Erst 1990 kam er frei, damals begann Russlands wilder Kapitalismus, Prigoschin wechselte ins Unternehmertum, gründete eine Supermarktkette und im April 1996 eines der ersten Luxusrestaurants in Petersburg. Sein großer Treffer aber wurde das 1998 eröffnete „New Island“, eine weitere elitäre Gaststätte auf einem Newa-Dampfer, so elitär, dass sie auch Wladimir Putin gefiel. Der russische Präsident bewirtete hier George Bush Junior und Jacques Chirac, feierte auf der „New Island“ den eigenen Geburtstag. Und Prigoschin bekam seinen berühmten Spitznamen als „Koch Putins“. Der sagte 2018 in einem Interview, er sei mit Prigoschin bekannt. „Aber zu meinen Freunden zähle ich ihn nicht.“ Allerdings gehört Prigoschin zu den Geschäftsleuten, denen Putins Staatsorgane wohlgesonnen sind.
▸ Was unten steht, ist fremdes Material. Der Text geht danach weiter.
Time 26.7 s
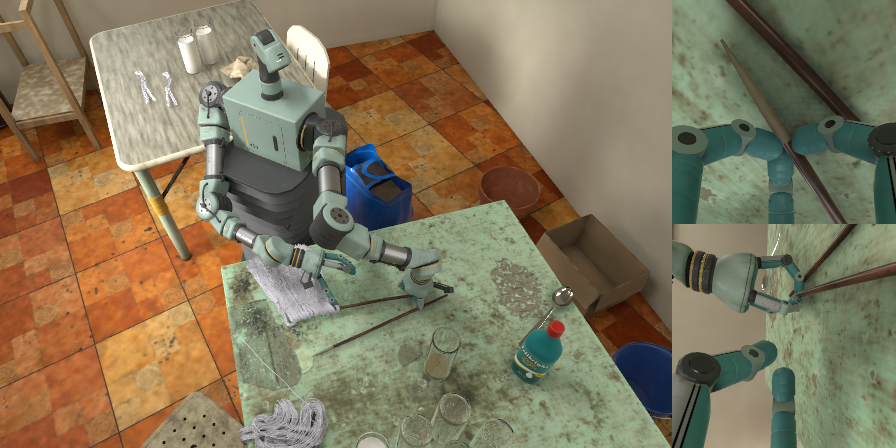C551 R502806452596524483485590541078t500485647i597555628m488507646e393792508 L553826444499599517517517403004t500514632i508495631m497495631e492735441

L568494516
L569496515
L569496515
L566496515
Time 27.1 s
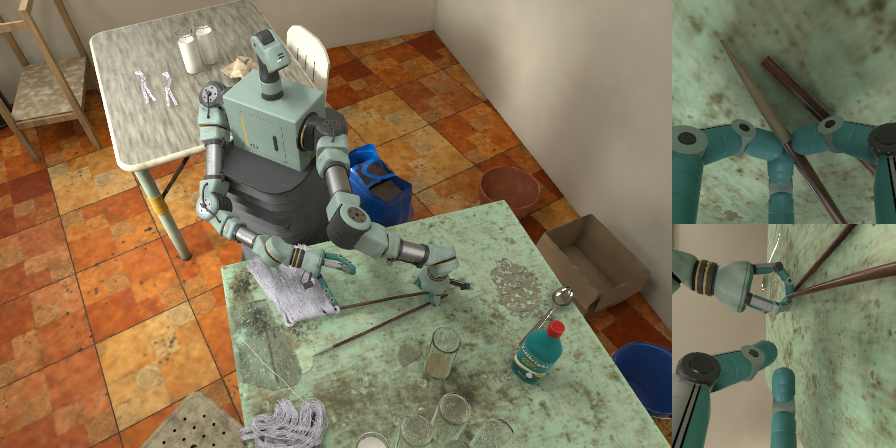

2019 bezifferte die Zeitung Delowoj Peterburg sein Vermögen auf umgerechnet 230 Millionen Euro. Eine eher vorsichtige Schätzung. Von 2011 bis 2019 erhielten Firmen Prigoschins vom Verteidigungsministerium, den Gesundheits- und Erziehungsbehörden laut dem TV-Kanal Current Time knapp 5400 Verpflegungs-, Bau- oder Reinigungsaufträge für umgerechnet etwa 3,5 Milliarden Euro. Nach Medienberichten floss dabei auch viel Schmiergeld. Laut dem Wirtschaftsportal RBK erklärte die föderale Antimonopolbehörde FAS 2017, Prigoschin-nahe Firmen hätten mit dem Verteidigungsministerium Kartellabsprachen über Ausschreibungen im Wert von umgerechnet 30 Millionen Euro getroffen. Aber es gab nicht einmal Bußgelder.

Wohl auch, weil Prigoschin nicht nur für Putin kochen ließ. 2013 gab es erste Medienberichte über die sogenannte „Fabrik der Trolle“, eine Petersburger Internetagentur, die in sozialen Netzen Stimmung für die Staatsmacht machte und sich laut US-Justizministerium auch massiv in die amerikanische Innenpolitik einmischte. Ein Jahr später tauchte im Donbass eine russische Söldnertruppe auf, die sogenannte „Privatmilitärgesellschaft Wagner“, die später auch in Syrien und mehreren afrikanischen Staaten zum Einsatz kam. Und die nun seit Monaten die ostukrainische Stadt Bachmut berennt.

Jahrelang stritt Prigoschin ab, dass er „Wagner“ finanziere: Noch im August verpflichtete ein Moskauer Gericht den Journalisten Alexej Wenediktow, eine entsprechende Aussage zu dementieren. Aber dann tauchten Videos von Prigoschin auf, wie er auf Gefängnishöfen Häftlinge für die Söldnertruppe anwarb. Und Ende September erklärte Prigoschin selbst, er habe „Wagner“ gegründet.

Mehrere Jahre lang war er vor allem Putins Mann für diskrete und eher unsaubere Angelegenheiten, ob massive Schleichwerbung für den Präsidentschaftskandidaten Donald Trump oder Stoßtruppversuche gegen US-Truppen am Euphrat. Jetzt aber ist er selbst zum Lautsprecher geworden, erklärt, welche russischen Generäle in der Ukraine versagt hätten, und verspricht Grenzregionen seine Unterstützung bei ihren Verteidigungsanstrengungen. Er pfeift auf den Moskauer Mainstream, versichert, auch die ukrainischen Soldaten hätten „Eier aus Stahl“. Und er schreckt das Video-Publikum mit Strafgefangenen, die als Freiwillige bei „Wagner“ Arme oder Beine verloren und dafür begnadigt wurden.

Will der beinharte Feldkommandeur künftig selbst Politik machen? Schon zählen Analytiker:innen, über 1,4 Millionen Russ:innen hätten sich auf dem Suchportal Yandex für Prigoschin interessiert, mehr als für Expräsident Dmitri Medwedew. Aber der Moskauer Politologe Boris Meschujew verweist auf Prigoschins Selbstdarstellung. „Er pflegt kein Image, das positive Emotionen erzeugt, mit dem man zur Präsidentschaft kandidieren könnte, sondern das Image des finsteren, aber fähigen Getreuen.“ Ähnlich wie der politisch ebenfalls aussichtslose Tschetschenenchef Ramsan Kadyrow wolle Prigoschin sich vor allem Putin als schrecklicher Mann präsentieren. „In einer Zeit, die schreckliche Männer braucht.“

Prigoschin will in Putins System Punkte sammeln. Sollte der aber überraschend aus dem Amt scheiden, könnte ein energischer Grobian mit eigenen Kampftruppen bei der Nachfolgefrage durchaus ein Wort mitzureden haben.